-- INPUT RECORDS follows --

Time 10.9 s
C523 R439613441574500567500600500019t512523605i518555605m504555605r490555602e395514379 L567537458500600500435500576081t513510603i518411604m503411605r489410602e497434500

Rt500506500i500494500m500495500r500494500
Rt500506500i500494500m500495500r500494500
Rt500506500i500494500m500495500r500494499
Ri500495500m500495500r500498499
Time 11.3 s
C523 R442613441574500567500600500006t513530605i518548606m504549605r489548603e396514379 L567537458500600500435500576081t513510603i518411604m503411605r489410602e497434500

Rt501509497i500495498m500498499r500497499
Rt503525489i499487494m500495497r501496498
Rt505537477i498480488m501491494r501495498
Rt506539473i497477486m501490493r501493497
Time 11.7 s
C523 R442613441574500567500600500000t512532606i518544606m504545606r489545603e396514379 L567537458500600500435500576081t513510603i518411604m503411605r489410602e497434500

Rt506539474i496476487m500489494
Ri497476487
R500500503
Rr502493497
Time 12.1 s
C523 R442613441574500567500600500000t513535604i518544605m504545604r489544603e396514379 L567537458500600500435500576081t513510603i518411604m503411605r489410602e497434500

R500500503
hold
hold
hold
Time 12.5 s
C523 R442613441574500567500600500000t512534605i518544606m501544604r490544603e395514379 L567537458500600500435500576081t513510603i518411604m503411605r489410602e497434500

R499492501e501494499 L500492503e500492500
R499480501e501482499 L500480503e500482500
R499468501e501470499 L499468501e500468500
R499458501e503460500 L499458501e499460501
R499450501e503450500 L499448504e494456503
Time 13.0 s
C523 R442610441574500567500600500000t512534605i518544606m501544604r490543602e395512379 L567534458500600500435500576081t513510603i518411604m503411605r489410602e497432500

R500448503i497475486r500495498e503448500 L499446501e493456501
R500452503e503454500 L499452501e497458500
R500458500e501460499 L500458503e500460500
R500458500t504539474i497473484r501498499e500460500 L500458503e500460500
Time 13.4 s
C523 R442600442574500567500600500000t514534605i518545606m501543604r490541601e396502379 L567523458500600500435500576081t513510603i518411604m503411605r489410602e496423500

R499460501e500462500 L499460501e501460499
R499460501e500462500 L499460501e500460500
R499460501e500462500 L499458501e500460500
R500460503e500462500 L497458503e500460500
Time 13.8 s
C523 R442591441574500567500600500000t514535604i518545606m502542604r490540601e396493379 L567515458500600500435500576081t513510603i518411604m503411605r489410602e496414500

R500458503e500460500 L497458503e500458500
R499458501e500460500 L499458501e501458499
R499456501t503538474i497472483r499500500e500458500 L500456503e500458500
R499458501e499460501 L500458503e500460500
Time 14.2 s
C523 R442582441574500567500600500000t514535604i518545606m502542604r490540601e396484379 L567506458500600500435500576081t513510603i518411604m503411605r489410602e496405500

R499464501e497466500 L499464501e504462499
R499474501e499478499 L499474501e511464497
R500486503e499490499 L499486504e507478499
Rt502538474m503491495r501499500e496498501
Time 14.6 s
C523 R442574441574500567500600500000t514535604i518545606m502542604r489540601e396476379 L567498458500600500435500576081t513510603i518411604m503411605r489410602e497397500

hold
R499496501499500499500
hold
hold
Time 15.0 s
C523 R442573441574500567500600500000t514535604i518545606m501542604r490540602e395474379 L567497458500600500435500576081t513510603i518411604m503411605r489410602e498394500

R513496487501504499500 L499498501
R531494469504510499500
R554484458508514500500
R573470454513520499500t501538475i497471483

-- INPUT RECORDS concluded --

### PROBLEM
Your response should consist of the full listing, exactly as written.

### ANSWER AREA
Time 10.9 s
C523 R439613441574500567500600500019t512523605i518555605m504555605r490555602e395514379 L567537458500600500435500576081t513510603i518411604m503411605r489410602e497434500

Rt500506500i500494500m500495500r500494500
Rt500506500i500494500m500495500r500494500
Rt500506500i500494500m500495500r500494499
Ri500495500m500495500r500498499
Time 11.3 s
C523 R442613441574500567500600500006t513530605i518548606m504549605r489548603e396514379 L567537458500600500435500576081t513510603i518411604m503411605r489410602e497434500

Rt501509497i500495498m500498499r500497499
Rt503525489i499487494m500495497r501496498
Rt505537477i498480488m501491494r501495498
Rt506539473i497477486m501490493r501493497
Time 11.7 s
C523 R442613441574500567500600500000t512532606i518544606m504545606r489545603e396514379 L567537458500600500435500576081t513510603i518411604m503411605r489410602e497434500

Rt506539474i496476487m500489494
Ri497476487
R500500503
Rr502493497
Time 12.1 s
C523 R442613441574500567500600500000t513535604i518544605m504545604r489544603e396514379 L567537458500600500435500576081t513510603i518411604m503411605r489410602e497434500

R500500503
hold
hold
hold
Time 12.5 s
C523 R442613441574500567500600500000t512534605i518544606m501544604r490544603e395514379 L567537458500600500435500576081t513510603i518411604m503411605r489410602e497434500

R499492501e501494499 L500492503e500492500
R499480501e501482499 L500480503e500482500
R499468501e501470499 L499468501e500468500
R499458501e503460500 L499458501e499460501
R499450501e503450500 L499448504e494456503
Time 13.0 s
C523 R442610441574500567500600500000t512534605i518544606m501544604r490543602e395512379 L567534458500600500435500576081t513510603i518411604m503411605r489410602e497432500

R500448503i497475486r500495498e503448500 L499446501e493456501
R500452503e503454500 L499452501e497458500
R500458500e501460499 L500458503e500460500
R500458500t504539474i497473484r501498499e500460500 L500458503e500460500
Time 13.4 s
C523 R442600442574500567500600500000t514534605i518545606m501543604r490541601e396502379 L567523458500600500435500576081t513510603i518411604m503411605r489410602e496423500

R499460501e500462500 L499460501e501460499
R499460501e500462500 L499460501e500460500
R499460501e500462500 L499458501e500460500
R500460503e500462500 L497458503e500460500
Time 13.8 s
C523 R442591441574500567500600500000t514535604i518545606m502542604r490540601e396493379 L567515458500600500435500576081t513510603i518411604m503411605r489410602e496414500

R500458503e500460500 L497458503e500458500
R499458501e500460500 L499458501e501458499
R499456501t503538474i497472483r499500500e500458500 L500456503e500458500
R499458501e499460501 L500458503e500460500
Time 14.2 s
C523 R442582441574500567500600500000t514535604i518545606m502542604r490540601e396484379 L567506458500600500435500576081t513510603i518411604m503411605r489410602e496405500

R499464501e497466500 L499464501e504462499
R499474501e499478499 L499474501e511464497
R500486503e499490499 L499486504e507478499
Rt502538474m503491495r501499500e496498501
Time 14.6 s
C523 R442574441574500567500600500000t514535604i518545606m502542604r489540601e396476379 L567498458500600500435500576081t513510603i518411604m503411605r489410602e497397500

hold
R499496501499500499500
hold
hold
Time 15.0 s
C523 R442573441574500567500600500000t514535604i518545606m501542604r490540602e395474379 L567497458500600500435500576081t513510603i518411604m503411605r489410602e498394500

R513496487501504499500 L499498501
R531494469504510499500
R554484458508514500500
R573470454513520499500t501538475i497471483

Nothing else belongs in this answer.